Open Source Cascading Is Alternative to MapReduce

Enter Cascading, a stand-alone open source Java application framework designed as an alternative API to MapReduce. Cascading gives Java developers the ability to build Big Data applications on Hadoop using their existing skillset.

"I created Cascading in anger after having used MapReduce once in my life and vowing never to use it again," explains Chris Wensel, creator of Cascading.

Wensel authored Cascading as an open source project in 2007 and is now CEO of Concurrent, an enterprise Big Data application platform company that continues to drive development of Cascading as its primary commercial sponsor. Concurrent numbers companies like Twitter and Etsy, as well as Upstream, among its clients. Twitter has three internal teams that use Cascading to perform sophisticated statistical functions to analyze huge volumes of data from tweet contents, ad campaigns and user activity. Etsy executes more than 65 Cascading applications daily to extract data from its web logs and databases to monitor and understand user behavior, A/B site testing and power new features on its ecommerce site.

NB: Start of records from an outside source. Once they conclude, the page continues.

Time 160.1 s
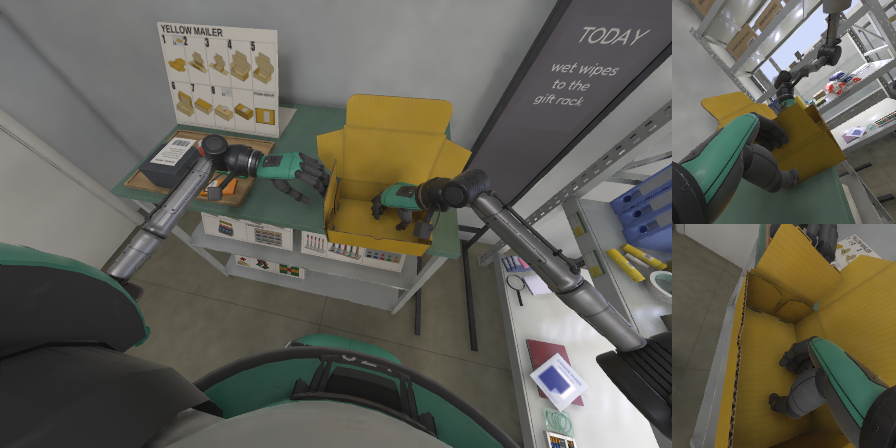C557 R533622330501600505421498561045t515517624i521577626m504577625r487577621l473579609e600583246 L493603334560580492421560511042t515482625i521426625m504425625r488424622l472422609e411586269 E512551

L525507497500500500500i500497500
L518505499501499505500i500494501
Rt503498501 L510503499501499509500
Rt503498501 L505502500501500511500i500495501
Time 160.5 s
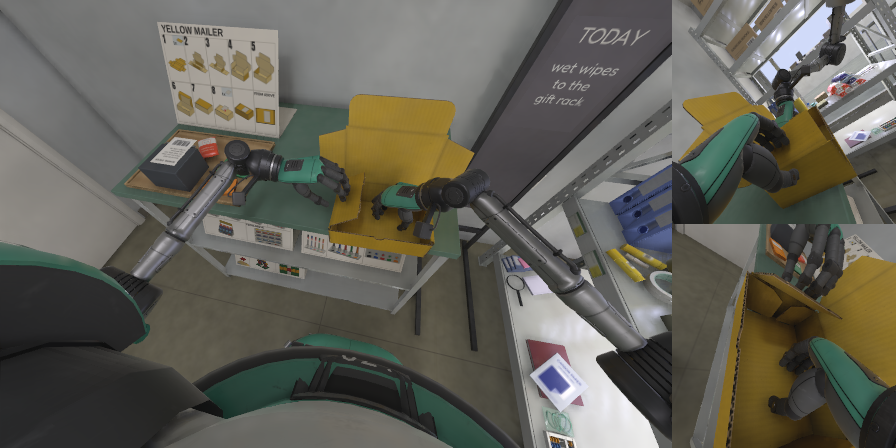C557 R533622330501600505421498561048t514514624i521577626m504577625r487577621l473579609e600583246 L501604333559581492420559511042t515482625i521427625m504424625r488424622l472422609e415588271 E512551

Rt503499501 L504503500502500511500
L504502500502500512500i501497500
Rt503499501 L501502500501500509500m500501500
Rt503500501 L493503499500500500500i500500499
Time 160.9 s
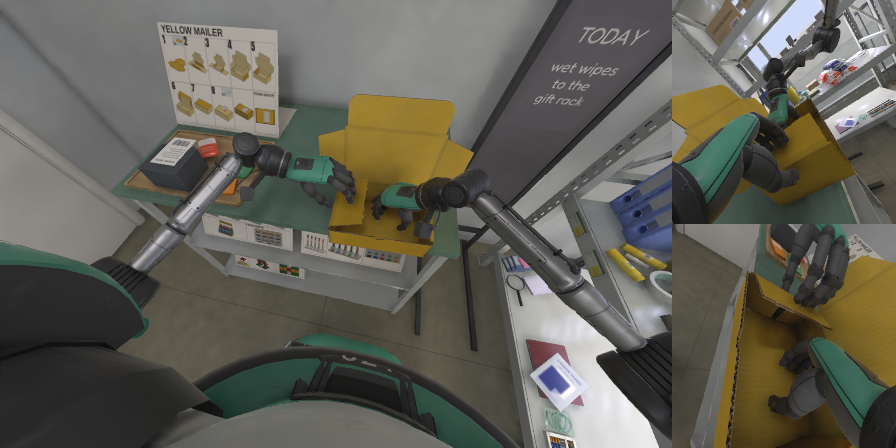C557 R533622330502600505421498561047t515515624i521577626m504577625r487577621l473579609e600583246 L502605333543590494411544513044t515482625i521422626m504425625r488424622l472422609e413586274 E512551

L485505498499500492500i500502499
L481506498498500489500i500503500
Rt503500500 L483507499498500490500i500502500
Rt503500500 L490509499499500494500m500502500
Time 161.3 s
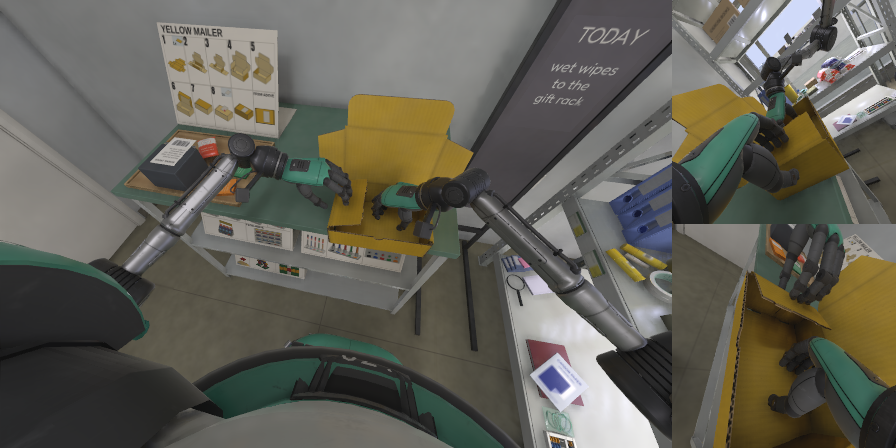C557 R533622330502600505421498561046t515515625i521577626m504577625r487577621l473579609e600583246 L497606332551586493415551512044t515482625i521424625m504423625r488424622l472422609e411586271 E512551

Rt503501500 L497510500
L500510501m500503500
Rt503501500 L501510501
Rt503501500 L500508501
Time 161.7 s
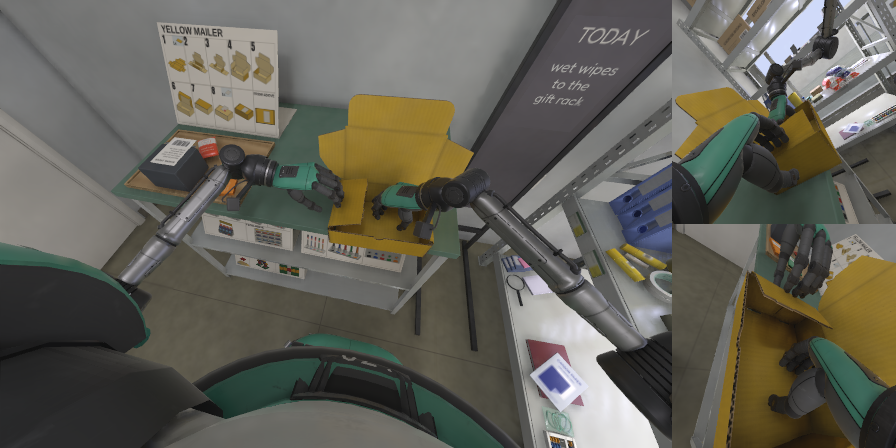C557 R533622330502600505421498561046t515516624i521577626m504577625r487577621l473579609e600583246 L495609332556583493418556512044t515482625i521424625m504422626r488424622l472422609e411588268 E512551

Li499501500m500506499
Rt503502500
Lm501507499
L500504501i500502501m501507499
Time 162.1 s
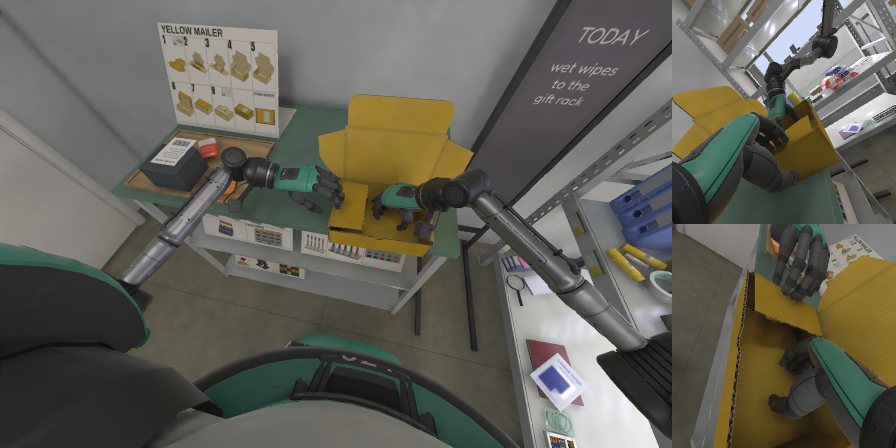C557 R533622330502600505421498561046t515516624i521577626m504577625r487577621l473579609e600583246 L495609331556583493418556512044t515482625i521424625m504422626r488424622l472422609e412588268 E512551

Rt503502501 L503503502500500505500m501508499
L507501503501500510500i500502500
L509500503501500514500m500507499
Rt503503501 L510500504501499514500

On Tuesday, Concurrent released Cascading 2.0 under the Apache 2.0 License Agreement. Cascading 2.0 adds a number of new features, including in-memory processing that allows users to run it in memory on a local computer to rapidly test Big Data applications in development. Upstream's Mason says his company made the switch to Cascading 2.0 about two months ago. But even as the CTO of a company that lives and dies on its ability to leverage Big Data, Mason is not as excited by the new features of Cascading as he is in the ability to use it to more easily build a team to meet Upstream's needs.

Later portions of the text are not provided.